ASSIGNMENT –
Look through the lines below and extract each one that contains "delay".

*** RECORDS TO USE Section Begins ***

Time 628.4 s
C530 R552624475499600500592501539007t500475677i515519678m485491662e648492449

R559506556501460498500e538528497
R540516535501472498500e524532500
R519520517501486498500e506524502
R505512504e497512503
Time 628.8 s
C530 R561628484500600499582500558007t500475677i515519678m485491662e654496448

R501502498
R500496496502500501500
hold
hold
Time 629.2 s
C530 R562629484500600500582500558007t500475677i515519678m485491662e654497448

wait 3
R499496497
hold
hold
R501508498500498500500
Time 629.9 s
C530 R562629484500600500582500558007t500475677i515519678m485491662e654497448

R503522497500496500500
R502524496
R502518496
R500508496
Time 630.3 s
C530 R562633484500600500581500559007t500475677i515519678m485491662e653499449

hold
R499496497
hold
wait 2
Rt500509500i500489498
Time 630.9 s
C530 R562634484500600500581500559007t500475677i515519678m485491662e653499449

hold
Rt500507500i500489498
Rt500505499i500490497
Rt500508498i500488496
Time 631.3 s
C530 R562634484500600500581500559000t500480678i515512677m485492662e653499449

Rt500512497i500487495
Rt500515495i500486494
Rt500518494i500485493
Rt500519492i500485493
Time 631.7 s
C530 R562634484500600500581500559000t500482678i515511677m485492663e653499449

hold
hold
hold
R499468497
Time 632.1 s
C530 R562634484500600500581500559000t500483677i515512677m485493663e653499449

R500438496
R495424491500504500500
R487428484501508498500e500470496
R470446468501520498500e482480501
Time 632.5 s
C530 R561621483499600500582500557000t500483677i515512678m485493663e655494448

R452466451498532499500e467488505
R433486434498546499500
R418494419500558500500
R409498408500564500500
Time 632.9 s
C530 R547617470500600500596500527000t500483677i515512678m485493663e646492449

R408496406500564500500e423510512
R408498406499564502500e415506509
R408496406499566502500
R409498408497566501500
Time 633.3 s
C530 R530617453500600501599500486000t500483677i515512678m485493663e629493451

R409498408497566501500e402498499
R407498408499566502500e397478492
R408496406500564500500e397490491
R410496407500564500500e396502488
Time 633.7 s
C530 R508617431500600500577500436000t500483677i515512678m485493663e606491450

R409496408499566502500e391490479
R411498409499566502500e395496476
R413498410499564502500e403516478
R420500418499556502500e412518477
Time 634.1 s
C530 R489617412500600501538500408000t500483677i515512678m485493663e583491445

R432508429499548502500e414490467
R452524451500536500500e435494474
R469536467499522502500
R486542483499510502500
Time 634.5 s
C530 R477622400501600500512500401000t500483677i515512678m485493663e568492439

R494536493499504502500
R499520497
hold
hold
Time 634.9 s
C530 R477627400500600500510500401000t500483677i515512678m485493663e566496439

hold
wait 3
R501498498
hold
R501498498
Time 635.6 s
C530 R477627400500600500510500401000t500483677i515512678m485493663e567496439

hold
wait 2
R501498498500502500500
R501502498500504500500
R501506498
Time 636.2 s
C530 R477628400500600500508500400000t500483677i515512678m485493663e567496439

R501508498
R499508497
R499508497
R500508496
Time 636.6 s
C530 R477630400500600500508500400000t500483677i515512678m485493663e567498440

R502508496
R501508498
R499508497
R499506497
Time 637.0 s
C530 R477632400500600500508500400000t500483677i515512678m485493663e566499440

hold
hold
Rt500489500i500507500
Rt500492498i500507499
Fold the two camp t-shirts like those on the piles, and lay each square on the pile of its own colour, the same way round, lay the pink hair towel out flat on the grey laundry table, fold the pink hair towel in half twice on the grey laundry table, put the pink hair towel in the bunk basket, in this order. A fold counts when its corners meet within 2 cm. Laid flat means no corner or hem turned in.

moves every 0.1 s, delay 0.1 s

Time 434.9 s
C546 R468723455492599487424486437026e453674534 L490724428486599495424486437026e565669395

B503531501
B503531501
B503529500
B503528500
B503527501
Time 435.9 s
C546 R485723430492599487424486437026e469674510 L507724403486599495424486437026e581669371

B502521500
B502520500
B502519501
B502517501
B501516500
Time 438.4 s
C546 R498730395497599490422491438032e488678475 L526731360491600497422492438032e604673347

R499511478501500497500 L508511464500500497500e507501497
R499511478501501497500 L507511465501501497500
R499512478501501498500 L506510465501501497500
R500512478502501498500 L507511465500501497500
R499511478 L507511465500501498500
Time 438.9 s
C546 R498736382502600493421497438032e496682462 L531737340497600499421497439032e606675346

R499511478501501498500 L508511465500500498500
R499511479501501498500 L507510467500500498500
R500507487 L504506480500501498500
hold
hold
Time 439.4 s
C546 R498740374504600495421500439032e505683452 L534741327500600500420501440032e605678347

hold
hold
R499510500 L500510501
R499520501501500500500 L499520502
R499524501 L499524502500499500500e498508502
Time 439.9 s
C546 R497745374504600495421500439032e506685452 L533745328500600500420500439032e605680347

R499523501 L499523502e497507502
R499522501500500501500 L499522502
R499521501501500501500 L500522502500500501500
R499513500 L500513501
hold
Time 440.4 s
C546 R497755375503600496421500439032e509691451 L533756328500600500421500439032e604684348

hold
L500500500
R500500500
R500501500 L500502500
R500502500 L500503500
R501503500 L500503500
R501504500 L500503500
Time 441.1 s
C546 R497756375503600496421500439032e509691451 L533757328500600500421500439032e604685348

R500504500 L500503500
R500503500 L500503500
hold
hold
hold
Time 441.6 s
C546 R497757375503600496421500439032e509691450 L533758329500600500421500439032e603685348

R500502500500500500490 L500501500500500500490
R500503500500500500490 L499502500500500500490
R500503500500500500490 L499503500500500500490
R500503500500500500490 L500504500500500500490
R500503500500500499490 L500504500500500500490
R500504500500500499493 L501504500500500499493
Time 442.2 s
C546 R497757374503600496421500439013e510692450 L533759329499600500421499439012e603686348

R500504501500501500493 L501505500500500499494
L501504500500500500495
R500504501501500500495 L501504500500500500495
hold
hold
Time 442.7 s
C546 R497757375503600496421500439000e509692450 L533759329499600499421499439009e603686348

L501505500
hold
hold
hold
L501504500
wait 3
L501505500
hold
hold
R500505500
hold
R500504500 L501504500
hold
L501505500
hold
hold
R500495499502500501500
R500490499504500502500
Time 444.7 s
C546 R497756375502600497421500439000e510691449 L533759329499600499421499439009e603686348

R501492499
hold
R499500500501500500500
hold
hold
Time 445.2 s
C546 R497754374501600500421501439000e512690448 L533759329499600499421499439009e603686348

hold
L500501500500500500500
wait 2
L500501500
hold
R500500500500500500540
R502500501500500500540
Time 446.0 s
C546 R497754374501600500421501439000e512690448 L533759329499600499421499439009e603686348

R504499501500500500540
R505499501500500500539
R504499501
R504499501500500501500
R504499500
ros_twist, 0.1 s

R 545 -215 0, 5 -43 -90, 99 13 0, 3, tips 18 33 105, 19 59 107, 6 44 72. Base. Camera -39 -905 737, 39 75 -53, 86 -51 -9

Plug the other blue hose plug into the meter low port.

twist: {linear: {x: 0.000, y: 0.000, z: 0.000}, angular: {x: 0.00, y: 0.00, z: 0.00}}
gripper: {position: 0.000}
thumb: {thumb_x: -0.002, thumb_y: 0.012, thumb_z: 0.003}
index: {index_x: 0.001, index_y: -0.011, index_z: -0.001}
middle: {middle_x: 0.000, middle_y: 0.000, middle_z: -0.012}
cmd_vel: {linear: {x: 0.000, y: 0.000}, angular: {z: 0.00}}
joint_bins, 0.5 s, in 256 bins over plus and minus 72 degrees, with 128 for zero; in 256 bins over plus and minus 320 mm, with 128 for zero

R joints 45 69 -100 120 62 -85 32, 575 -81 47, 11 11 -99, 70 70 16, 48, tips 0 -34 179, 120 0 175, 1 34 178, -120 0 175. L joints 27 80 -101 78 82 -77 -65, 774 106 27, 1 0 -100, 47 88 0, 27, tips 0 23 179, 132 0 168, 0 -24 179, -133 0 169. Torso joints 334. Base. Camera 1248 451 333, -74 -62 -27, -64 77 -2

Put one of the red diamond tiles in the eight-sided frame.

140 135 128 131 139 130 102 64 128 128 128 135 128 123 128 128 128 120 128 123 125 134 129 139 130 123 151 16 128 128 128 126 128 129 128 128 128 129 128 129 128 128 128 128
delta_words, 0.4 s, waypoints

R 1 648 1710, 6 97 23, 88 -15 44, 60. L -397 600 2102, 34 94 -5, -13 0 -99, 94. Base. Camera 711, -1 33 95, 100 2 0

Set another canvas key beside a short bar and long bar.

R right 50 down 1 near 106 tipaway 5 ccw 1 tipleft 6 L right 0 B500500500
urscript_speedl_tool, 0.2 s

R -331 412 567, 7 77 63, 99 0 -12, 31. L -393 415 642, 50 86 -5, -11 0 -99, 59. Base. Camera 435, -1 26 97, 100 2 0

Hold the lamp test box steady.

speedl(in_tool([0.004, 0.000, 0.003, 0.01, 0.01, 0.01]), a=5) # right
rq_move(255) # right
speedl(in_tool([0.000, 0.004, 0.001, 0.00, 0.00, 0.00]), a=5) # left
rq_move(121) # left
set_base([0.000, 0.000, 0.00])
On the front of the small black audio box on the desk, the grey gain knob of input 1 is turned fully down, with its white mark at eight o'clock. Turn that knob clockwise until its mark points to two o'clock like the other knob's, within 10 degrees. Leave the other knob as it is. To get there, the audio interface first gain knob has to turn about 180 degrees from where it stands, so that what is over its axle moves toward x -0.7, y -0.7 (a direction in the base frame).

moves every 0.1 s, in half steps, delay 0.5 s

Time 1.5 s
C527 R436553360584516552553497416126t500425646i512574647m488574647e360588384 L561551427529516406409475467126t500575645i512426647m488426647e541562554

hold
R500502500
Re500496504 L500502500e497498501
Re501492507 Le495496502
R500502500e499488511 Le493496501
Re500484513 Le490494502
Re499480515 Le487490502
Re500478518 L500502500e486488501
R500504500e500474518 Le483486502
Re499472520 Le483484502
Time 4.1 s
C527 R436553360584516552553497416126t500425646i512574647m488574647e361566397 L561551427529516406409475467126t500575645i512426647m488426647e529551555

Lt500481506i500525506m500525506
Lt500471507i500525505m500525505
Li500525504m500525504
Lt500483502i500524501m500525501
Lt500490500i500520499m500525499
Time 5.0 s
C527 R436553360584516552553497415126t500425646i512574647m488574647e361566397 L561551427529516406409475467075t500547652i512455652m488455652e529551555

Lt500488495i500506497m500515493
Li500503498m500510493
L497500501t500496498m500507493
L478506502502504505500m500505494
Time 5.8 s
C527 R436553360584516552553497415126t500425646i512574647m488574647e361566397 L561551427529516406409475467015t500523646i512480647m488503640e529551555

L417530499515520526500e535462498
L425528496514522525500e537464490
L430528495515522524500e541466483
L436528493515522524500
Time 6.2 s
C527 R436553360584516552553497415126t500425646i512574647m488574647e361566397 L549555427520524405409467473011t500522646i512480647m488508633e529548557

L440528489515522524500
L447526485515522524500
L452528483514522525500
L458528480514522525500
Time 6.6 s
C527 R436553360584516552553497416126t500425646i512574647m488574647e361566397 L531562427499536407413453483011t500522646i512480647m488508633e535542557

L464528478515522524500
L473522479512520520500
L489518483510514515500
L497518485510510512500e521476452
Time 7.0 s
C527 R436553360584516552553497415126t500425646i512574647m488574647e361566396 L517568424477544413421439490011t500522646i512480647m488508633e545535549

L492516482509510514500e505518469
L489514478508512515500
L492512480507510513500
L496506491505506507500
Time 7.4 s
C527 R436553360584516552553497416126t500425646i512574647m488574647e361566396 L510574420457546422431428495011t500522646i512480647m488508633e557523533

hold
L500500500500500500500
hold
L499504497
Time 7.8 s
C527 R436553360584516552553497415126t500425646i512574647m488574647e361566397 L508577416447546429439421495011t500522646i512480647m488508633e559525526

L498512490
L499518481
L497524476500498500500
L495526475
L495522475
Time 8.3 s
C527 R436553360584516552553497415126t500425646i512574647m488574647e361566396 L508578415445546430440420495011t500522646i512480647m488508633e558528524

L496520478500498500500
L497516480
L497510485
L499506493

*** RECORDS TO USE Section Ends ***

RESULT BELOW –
moves every 0.1 s, delay 0.1 s
moves every 0.1 s, in half steps, delay 0.5 s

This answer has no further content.